Aus Politische Berichte Nr. 05/2019, S.14 • InhaltsverzeichnisPDFPB-Archiv

Klasse Tarifabschluss bei der Berliner Verkehrsgesellschaft

Rüdiger Lötzer, Berlin

Nach drei massiven Streiktagen, die zum Teil den öffentlichen Nahverkehr in ganz Berlin – mit Ausnahme der S-Bahn, die im Besitz der Bahn-AG ist – lahmgelegt hatten, haben die 14.500 Beschäftigten der Berliner Verkehrsgesellschaft im April einen Tarifabschluss mit bundesweiter Signalwirkung erreicht. Rückwirkend zum 1.1.2019 bekommen alle Beschäftigten 8 % mehr Geld, mindestens 350 Euro.

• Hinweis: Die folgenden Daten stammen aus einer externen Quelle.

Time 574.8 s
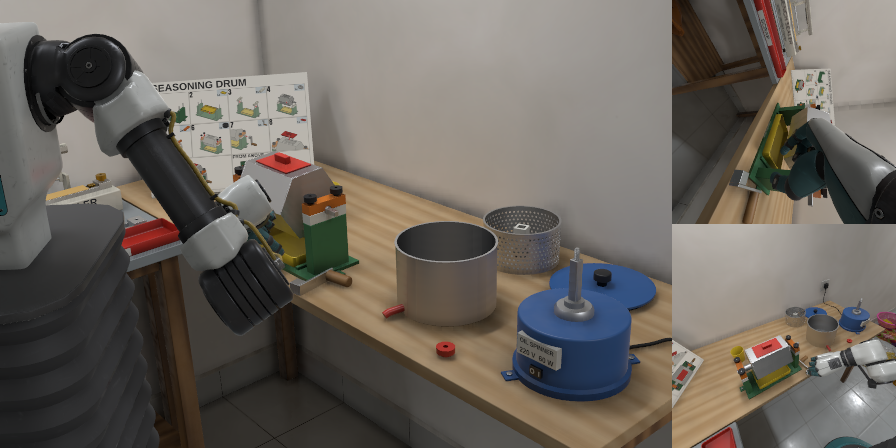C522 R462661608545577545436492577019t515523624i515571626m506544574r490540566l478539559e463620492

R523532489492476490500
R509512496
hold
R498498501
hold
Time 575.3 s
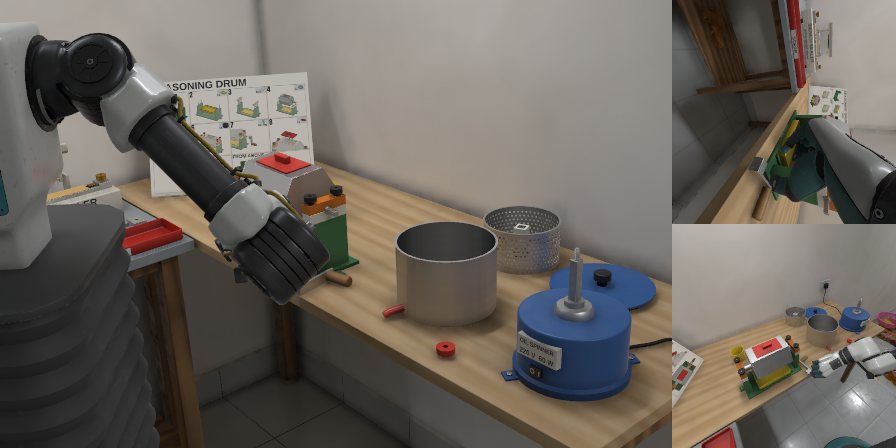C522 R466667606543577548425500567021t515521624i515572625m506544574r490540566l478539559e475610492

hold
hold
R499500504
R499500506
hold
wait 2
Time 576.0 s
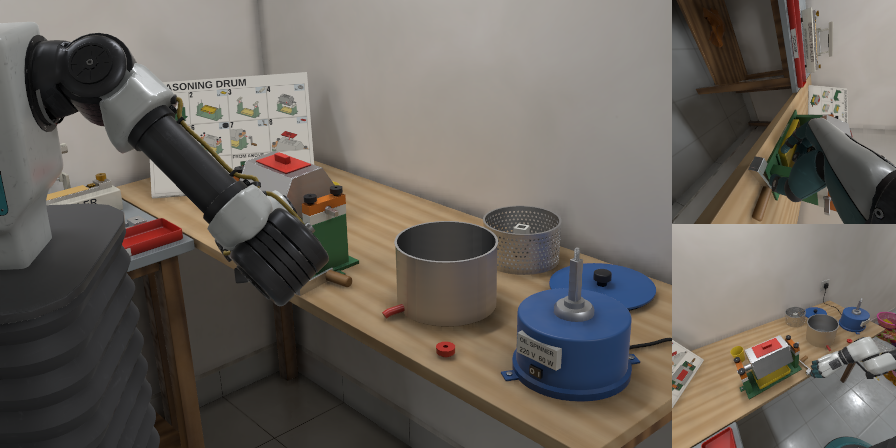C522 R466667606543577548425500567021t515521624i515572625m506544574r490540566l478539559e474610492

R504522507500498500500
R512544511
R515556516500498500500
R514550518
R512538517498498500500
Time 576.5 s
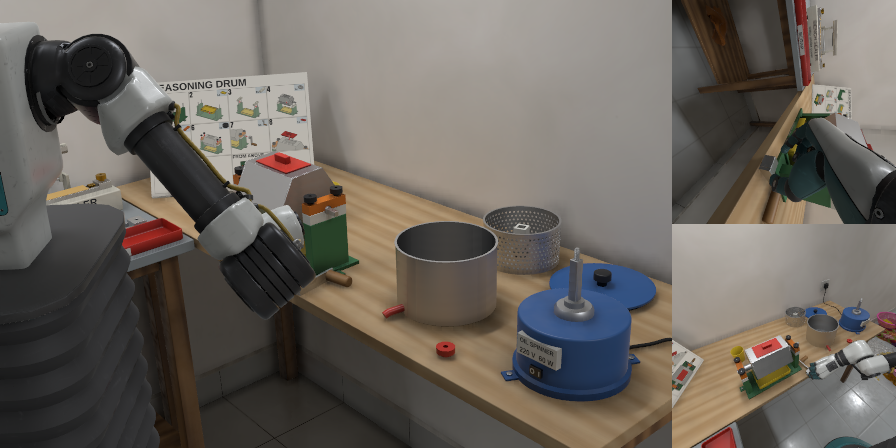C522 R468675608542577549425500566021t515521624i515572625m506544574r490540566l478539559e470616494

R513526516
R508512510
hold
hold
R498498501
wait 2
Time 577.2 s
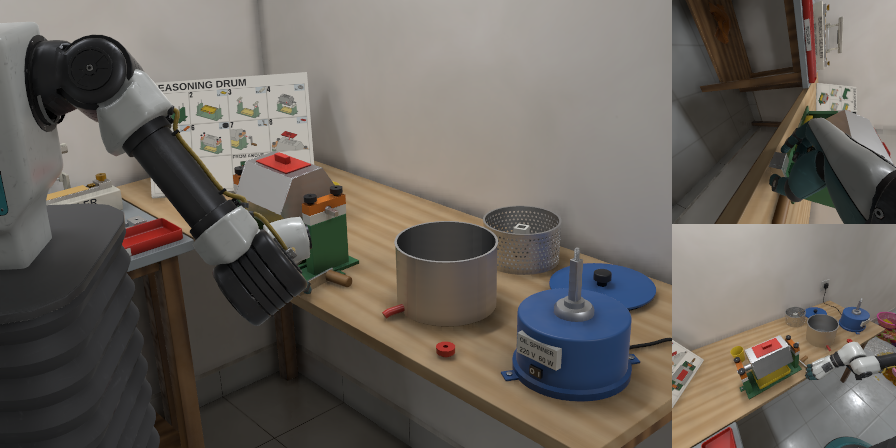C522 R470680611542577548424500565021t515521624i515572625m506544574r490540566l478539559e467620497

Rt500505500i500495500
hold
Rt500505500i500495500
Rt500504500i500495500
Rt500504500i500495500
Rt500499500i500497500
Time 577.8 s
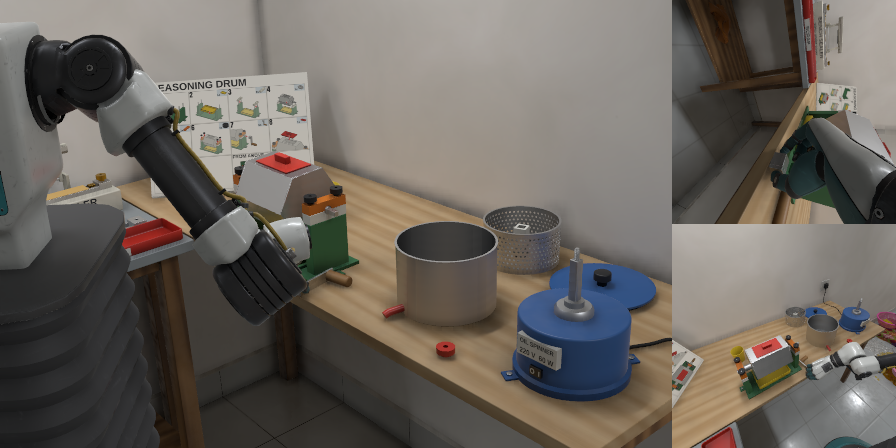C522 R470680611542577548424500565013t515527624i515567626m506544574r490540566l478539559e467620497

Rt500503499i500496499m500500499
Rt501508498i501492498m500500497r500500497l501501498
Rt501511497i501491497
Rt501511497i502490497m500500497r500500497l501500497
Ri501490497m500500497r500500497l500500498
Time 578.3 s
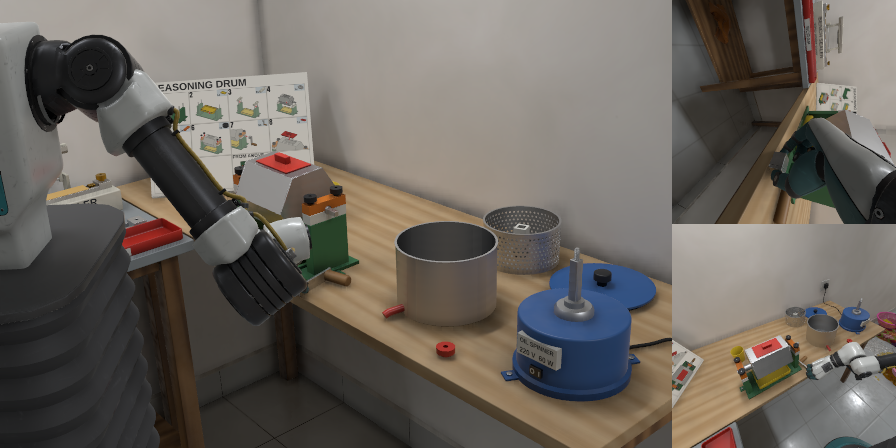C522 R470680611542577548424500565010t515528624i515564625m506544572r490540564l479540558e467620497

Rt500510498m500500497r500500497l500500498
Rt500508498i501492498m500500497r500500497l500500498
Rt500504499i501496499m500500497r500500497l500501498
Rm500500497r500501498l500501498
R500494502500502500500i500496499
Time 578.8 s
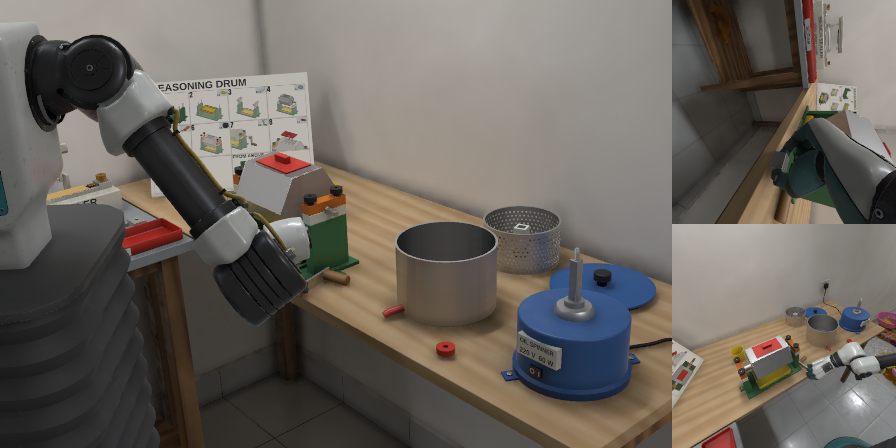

Das Weihnachtsgeld steigt für alle um 200 Euro. Der Tarifabschluss läuft bis 31.12.2020, also über zwei Jahre. Zusätzlich gibt es Änderungen bei der Eingruppierung und im Manteltarif. Das Entgelt von Busfahrern – der größten Beschäftigtengruppe bei der BVG – steigt damit monatlich um 414 Euro, das ist ein Plus von 19 %. In der untersten Entgeltgruppe beträgt der Anstieg sogar 21 %. Ein U-Bahnfahrer, der bisher nach 10 Jahren 2.270 Euro brutto Verdiente, bekommt nun 2.685 Euro im Monat, also 415 Euro mehr. Nur die Forderung nach Arbeitszeitverkürzung – Verdi hatte eine Verringerung der wöchentlichen Arbeitszeit von 39 auf 36,5 Stunden gefordert – konnte nicht durchgesetzt werden. Die Arbeitgeberseite argumentierte, sie könne ohnehin nicht alle offenen Stellen besetzen. Mit einer Arbeitszeitverkürzung werde ein zusätzlicher Stellenaufbau erforderlich, der nicht realisierbar sei. Nun können die freien Stellen bei der BVG vermutlich rasch besetzt werden. Bisher waren die Entgelte der BVG – eine Folge der Lohnsenkungen unter Finanzsenator Sarrazin Anfang der 2000er Jahre – bundesweit Schlusslicht unter den öffentlichen Verkehrsbetrieben. Mit diesem Tarifabschluss steigen die Entgelte der BVG bundesweit in die Spitzengruppe auf. Nur in NRW und Bayern wird nach Verdi-Angaben noch mehr gezahlt. „Der Fall BVG wird Strahlkraft haben“, heißt es in den Medien und von der Arbeitgeberseite. In der Tat: den Beschäftigten bei der BVG und ihrer Gewerkschaft Verdi ist mit diesem Abschluss ein bedeutender Schritt zur Eindämmung des Niedriglohnsektors gelungen. Auch in Berlin ist der Fachkräftemangel inzwischen in allen Branchen ein brennendes Thema für die Arbeitgeber geworden. Das verbessert die Position der Beschäftigten – zumal dann, wenn sie wie bei der BVG gewerkschaftlich gut organisiert sind, und wenn sie außerdem auf die in Zuzugsgebieten wie Berlin massiv steigenden Mieten und damit steigenden Lebenshaltungskosten hinweisen können.